Data Lake Star Schema designs

The decision to build a Data Lake on S3 is due to:

  • Ease of schema design, rely on schema-on-read
  • Flexibility in adding / removing additional data
  • Availability to a wide range of users with access to the S3 bucket

Table designs

  1. Normalized us city: built on city code data from raw airport and demographics data
  2. Normalized us airport: built on raw airport data, filtered for US airports, joined with city table to get city_id
    • Each airport can either be identified by icao_code or iata_code or both
  3. Normalized country: built on country codes from I94 immigration dictionary
  4. Normalized us state code: built on state codes from I94 immigration dictionary
  5. Normalized us weather: built on global weather data, filtered for US cities, joined with city table to get city_id
    • Filtered for weather data in the US at the latest date
    • The raw weather data only has temperatures on a fraction of all the cities in the US
    • Some cities in the data are duplicates, but that means they're on different states of the US. However the state is not available in the data, but instead we have the latitude - longitude coordinates. This issue is currently NOT addressed in this project, but in a production setting,we should join the latitude - longitude from weather dataset with this data, which includes city coordinates and their respective states
  6. Normalized us demographics: built on raw demographics data, not much transform is needed
  7. Denormalized airport weather: Joining weather data with airport location, to get the respective weather information for each US airports
  8. Normalized immigrant: Information about individual immigrants, like age, gender, occupation, visa type, built on I94 Immigration dataset
  9. Normalized immigration table: Information about immigration information, such as date of arrival, visa expiry date, airport, means of travel
  10. Denormalized immigration demographics: Joining immigration with demographics data, to get the population of places where immigrants go

AWS Infrastructure

  • The AWS infrastructure is set up according to this tutorial
  • Upload the CloudFormation script to create the resources, such as EC2 instance, RSD database for Airflow, security groups, S3 bucket
  • Then connect to the EC2 instance:
sudo su
cd ~/airflow
source ~/.bash_profile
bash start.sh
bash run_dags.sh

ETL

  • dag_cluster: start the EMR cluster, and wait for all data transformation is finished, then terminate the cluster

alt text

  • dag_normalize: wait for EMR cluster to be ready, then use Apache Livy REST API to create interactive Spark session on the cluster, submit a Spark script to read data from S3, do transformation and write the output to S3
    • This DAG handles normalized tables

alt text

  • dag_analytics: wait for EMR cluster to be ready, and that normalized tables are processed, then read normalized tables to create analytics tables, and write to S3
    • This DAG handles immigration data, which is partitioned for 12 months from jan-2016 to dec-2016
    • To re-run this DAG, change the DAG name, then delete the existing DAG from Airflow, and refresh the UI

alt text

Possible errors

  • Livy session NOT started, restart EMR, restart Airflow scheduler

Scenarios

  • Data increase by 100x. read > write. write > read

    • Redshift: Analytical database, optimized for aggregation, also good performance for read-heavy workloads
    • Cassandra: Is optimized for writes, can be used to write online transactions as it comes in, and later aggregated into analytics tables in Redshift
    • Increase EMR cluster size to handle bigger volume of data
  • Pipelines would be run on 7am daily. how to update dashboard? would it still work?

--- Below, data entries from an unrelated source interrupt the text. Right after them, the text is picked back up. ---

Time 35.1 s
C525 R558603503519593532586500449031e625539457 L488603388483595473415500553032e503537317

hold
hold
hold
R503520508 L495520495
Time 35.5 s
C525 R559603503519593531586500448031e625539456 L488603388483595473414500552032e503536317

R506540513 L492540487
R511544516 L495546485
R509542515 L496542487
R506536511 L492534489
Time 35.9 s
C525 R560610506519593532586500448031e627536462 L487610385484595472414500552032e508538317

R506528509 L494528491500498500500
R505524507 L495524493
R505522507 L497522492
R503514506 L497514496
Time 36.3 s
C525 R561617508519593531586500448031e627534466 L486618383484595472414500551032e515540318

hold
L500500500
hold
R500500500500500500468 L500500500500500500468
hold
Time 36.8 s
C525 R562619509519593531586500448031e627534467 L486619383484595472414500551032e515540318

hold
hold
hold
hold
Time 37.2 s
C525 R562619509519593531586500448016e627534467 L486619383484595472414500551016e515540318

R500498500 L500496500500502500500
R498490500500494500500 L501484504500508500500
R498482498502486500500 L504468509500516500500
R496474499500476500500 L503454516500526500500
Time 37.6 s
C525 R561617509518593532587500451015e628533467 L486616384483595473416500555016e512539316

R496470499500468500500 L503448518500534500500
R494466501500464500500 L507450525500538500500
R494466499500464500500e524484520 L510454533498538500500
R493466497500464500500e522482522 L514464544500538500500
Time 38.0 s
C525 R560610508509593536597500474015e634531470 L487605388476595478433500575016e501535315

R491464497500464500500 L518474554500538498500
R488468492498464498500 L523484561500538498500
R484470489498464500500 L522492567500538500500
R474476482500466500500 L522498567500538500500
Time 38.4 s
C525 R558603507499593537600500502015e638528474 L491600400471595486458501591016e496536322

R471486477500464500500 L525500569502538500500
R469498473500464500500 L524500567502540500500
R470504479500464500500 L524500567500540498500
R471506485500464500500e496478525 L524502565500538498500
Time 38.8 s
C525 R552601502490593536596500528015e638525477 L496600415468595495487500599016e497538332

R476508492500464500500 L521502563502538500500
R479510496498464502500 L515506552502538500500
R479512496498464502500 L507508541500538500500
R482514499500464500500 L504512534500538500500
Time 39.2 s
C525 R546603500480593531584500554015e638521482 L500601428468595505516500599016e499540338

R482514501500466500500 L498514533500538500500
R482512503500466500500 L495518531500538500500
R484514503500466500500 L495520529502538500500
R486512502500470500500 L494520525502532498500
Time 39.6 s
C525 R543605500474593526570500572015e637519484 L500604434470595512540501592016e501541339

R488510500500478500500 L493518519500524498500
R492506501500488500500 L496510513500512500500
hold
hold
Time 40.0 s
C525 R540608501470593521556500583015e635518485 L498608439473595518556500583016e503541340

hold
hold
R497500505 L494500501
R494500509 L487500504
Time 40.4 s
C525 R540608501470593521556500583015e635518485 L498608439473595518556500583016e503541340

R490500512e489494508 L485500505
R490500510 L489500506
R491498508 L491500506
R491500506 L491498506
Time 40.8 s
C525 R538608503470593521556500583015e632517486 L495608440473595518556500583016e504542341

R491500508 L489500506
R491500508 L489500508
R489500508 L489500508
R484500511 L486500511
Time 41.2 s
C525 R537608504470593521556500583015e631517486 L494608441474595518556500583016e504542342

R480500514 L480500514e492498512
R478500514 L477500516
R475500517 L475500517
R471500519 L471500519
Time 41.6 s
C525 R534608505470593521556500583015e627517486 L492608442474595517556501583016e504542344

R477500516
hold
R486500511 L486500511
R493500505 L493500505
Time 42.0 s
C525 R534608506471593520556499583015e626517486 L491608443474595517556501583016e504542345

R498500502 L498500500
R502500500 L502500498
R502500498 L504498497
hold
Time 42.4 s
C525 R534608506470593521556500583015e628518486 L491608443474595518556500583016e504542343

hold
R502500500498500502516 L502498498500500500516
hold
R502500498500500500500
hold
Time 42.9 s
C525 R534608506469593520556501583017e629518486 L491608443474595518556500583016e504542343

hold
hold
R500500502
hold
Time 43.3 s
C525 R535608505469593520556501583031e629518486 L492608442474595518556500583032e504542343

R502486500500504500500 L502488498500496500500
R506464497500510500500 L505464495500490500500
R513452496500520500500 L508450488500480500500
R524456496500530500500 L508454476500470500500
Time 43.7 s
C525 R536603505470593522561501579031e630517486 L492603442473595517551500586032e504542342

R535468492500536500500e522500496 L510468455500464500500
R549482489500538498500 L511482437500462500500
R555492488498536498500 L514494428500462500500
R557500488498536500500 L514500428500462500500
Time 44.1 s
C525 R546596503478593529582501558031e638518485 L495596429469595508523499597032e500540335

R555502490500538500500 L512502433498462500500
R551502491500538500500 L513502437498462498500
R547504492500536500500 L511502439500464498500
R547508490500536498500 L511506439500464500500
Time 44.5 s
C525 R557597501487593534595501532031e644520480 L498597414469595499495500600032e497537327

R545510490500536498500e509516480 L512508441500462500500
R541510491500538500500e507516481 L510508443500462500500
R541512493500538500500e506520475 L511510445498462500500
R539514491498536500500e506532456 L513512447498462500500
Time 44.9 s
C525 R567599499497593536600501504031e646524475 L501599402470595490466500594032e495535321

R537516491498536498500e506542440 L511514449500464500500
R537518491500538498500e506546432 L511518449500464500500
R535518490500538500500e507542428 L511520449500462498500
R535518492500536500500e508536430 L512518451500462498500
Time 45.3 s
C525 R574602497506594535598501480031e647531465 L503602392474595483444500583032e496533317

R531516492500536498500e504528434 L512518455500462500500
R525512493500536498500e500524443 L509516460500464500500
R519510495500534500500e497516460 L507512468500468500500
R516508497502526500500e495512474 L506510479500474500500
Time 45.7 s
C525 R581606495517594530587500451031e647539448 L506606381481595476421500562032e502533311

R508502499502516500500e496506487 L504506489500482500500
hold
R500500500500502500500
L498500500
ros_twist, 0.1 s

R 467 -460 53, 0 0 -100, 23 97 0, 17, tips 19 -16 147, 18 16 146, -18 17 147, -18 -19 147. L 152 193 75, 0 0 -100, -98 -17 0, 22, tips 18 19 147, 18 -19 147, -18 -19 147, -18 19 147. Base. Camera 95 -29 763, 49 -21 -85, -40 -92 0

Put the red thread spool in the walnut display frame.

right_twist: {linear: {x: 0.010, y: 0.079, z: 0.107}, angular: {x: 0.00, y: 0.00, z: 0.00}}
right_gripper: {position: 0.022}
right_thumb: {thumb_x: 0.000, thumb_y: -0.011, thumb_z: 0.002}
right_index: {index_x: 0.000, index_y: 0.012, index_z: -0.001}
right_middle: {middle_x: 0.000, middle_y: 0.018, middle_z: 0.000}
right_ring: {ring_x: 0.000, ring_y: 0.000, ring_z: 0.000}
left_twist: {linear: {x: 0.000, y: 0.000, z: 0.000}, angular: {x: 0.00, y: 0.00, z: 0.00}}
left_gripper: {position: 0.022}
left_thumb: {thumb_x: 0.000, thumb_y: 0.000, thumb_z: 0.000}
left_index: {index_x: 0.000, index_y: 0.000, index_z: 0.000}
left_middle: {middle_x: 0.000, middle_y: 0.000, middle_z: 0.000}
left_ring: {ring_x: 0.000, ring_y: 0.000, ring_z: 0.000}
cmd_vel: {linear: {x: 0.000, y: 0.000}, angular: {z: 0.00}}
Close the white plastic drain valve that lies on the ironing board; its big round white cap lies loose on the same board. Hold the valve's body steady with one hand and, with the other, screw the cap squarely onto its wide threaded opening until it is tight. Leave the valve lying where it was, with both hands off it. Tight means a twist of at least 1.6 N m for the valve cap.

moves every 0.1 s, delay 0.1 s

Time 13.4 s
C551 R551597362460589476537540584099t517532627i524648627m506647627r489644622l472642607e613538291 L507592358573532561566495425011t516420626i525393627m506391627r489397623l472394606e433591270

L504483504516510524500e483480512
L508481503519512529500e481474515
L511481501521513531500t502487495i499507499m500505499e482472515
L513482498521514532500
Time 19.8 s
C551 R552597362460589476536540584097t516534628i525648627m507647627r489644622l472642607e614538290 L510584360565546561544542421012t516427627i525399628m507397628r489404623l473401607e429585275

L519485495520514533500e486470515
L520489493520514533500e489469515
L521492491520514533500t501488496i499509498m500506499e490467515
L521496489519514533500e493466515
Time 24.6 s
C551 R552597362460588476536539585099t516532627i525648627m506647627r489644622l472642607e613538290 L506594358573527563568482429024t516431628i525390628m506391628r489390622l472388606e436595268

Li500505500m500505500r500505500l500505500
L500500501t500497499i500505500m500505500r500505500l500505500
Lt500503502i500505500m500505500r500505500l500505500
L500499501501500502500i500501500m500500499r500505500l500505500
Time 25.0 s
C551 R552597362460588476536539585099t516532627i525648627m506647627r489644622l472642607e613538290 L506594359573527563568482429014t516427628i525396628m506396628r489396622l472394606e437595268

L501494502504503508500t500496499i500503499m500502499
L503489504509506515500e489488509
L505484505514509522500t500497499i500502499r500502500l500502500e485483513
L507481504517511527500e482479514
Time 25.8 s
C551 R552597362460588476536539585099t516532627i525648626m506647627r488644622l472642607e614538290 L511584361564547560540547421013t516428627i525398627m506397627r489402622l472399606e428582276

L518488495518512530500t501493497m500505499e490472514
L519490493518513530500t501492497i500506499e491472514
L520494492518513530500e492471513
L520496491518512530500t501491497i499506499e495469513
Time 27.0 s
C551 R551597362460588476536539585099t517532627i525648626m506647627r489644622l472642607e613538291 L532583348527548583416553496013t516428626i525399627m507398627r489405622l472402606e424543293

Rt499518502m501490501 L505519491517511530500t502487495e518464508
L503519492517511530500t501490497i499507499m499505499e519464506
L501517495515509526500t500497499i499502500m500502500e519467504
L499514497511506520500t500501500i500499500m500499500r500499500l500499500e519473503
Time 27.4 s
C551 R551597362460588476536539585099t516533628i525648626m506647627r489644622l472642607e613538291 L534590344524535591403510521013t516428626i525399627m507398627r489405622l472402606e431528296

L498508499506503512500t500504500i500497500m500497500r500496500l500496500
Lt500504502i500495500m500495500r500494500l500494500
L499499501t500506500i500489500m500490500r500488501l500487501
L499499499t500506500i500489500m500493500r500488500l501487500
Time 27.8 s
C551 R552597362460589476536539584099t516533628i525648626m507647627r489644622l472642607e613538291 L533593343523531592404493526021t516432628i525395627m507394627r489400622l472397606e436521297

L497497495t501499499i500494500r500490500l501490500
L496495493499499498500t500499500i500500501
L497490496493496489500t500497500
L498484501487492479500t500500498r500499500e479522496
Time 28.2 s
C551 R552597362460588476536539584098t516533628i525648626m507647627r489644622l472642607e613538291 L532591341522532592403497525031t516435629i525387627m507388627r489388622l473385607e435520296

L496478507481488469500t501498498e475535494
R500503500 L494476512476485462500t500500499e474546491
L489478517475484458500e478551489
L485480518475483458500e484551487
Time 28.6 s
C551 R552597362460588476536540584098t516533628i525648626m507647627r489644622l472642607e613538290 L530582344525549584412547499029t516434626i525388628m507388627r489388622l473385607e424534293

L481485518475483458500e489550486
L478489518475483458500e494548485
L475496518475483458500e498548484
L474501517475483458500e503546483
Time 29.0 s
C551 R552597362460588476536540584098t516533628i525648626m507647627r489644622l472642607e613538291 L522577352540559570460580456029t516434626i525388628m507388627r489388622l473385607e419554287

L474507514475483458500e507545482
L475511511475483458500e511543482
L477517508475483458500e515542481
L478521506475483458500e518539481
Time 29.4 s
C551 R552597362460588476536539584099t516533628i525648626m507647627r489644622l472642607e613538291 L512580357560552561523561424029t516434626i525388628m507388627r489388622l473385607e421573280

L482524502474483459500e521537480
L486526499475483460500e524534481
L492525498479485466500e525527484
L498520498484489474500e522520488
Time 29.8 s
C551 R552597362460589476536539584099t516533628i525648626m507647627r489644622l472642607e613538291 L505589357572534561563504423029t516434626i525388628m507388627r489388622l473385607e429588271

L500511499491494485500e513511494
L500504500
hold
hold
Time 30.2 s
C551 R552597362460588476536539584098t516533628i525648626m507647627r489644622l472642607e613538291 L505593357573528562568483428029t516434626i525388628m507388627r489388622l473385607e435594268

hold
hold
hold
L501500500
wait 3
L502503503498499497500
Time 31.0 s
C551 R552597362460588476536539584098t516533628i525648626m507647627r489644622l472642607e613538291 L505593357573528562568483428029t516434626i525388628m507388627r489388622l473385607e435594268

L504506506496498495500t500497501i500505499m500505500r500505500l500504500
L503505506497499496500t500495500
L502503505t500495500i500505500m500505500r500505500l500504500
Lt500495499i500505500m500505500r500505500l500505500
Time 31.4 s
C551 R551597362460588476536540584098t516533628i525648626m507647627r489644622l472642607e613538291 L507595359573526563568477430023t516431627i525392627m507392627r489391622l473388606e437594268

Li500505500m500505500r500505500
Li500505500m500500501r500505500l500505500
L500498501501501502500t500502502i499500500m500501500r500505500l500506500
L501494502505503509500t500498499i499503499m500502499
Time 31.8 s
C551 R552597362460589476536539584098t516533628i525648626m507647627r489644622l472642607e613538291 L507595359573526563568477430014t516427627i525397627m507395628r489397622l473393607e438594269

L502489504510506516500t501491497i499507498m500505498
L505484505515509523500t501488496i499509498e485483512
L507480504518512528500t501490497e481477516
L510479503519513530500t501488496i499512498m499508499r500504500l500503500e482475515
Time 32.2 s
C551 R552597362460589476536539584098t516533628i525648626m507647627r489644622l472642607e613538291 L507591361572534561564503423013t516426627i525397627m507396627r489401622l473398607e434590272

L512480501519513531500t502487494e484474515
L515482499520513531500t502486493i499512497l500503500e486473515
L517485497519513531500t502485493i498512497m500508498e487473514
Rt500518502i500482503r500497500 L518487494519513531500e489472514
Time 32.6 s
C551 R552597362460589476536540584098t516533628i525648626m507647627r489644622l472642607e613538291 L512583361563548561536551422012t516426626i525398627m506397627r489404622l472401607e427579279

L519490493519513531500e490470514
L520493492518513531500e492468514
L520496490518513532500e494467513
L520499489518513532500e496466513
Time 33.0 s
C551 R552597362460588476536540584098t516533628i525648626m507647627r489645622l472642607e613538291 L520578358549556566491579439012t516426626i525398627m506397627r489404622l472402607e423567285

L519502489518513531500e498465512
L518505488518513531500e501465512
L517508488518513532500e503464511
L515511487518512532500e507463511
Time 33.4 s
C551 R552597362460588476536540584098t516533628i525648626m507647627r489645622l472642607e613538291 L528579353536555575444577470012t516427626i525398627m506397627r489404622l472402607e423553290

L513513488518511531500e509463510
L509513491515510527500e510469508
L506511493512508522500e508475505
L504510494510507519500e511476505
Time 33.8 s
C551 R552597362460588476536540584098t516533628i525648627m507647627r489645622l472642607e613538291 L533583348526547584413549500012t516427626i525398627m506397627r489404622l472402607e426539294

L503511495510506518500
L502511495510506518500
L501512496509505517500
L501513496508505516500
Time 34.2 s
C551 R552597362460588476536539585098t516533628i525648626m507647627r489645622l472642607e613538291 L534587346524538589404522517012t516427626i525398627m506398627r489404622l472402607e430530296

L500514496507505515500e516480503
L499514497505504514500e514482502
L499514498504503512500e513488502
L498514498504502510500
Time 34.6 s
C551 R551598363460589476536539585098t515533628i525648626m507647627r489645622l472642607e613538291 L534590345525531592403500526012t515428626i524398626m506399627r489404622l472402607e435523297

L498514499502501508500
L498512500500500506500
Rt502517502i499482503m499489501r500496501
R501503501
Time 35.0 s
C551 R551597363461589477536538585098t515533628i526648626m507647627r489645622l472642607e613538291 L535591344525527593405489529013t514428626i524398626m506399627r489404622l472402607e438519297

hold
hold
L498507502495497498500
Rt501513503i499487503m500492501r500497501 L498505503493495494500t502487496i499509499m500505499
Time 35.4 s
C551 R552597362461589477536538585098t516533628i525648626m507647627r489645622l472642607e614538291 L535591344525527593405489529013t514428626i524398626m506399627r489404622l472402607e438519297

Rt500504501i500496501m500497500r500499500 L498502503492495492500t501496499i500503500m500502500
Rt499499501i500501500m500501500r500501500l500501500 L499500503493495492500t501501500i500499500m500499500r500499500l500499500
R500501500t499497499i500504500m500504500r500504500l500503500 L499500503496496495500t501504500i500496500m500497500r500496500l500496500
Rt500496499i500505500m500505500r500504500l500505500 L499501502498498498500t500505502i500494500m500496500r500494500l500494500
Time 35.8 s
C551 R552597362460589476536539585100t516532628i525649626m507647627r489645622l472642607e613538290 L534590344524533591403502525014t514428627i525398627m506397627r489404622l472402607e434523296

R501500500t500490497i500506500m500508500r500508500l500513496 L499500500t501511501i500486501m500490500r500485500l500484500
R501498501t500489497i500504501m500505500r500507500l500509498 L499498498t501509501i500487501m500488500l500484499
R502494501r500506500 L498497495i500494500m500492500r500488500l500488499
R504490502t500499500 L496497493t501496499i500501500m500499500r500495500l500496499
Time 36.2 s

    • DAG retries, or send emails on failures
    • daily intervals with quality checks
    • if checks fail, then send emails to operators, freeze dashboard, look at DAG logs to figure out what went wrong
  • Make it available to 100+ people

    • Redshift with auto-scaling capabilities and good read performance
    • Cassandra with pre-defined indexes to optimize read queries

udacity-data-engineering-capstone's People

Stargazers

 avatar  avatar biZsmith avatar  avatar Chris Seal avatar Renee Liu avatar Jason Huang avatar Jacob Dodd avatar Venkatraghavan Ramesh avatar

Watchers

James Cloos avatar

Recommend Projects

  • React photo React

    A declarative, efficient, and flexible JavaScript library for building user interfaces.

  • Vue.js photo Vue.js

    ๐Ÿ–– Vue.js is a progressive, incrementally-adoptable JavaScript framework for building UI on the web.

  • Typescript photo Typescript

    TypeScript is a superset of JavaScript that compiles to clean JavaScript output.

  • TensorFlow photo TensorFlow

    An Open Source Machine Learning Framework for Everyone

  • Django photo Django

    The Web framework for perfectionists with deadlines.

  • D3 photo D3

    Bring data to life with SVG, Canvas and HTML. ๐Ÿ“Š๐Ÿ“ˆ๐ŸŽ‰

Recommend Topics

  • javascript

    JavaScript (JS) is a lightweight interpreted programming language with first-class functions.

  • web

    Some thing interesting about web. New door for the world.

  • server

    A server is a program made to process requests and deliver data to clients.

  • Machine learning

    Machine learning is a way of modeling and interpreting data that allows a piece of software to respond intelligently.

  • Game

    Some thing interesting about game, make everyone happy.

Recommend Org

  • Facebook photo Facebook

    We are working to build community through open source technology. NB: members must have two-factor auth.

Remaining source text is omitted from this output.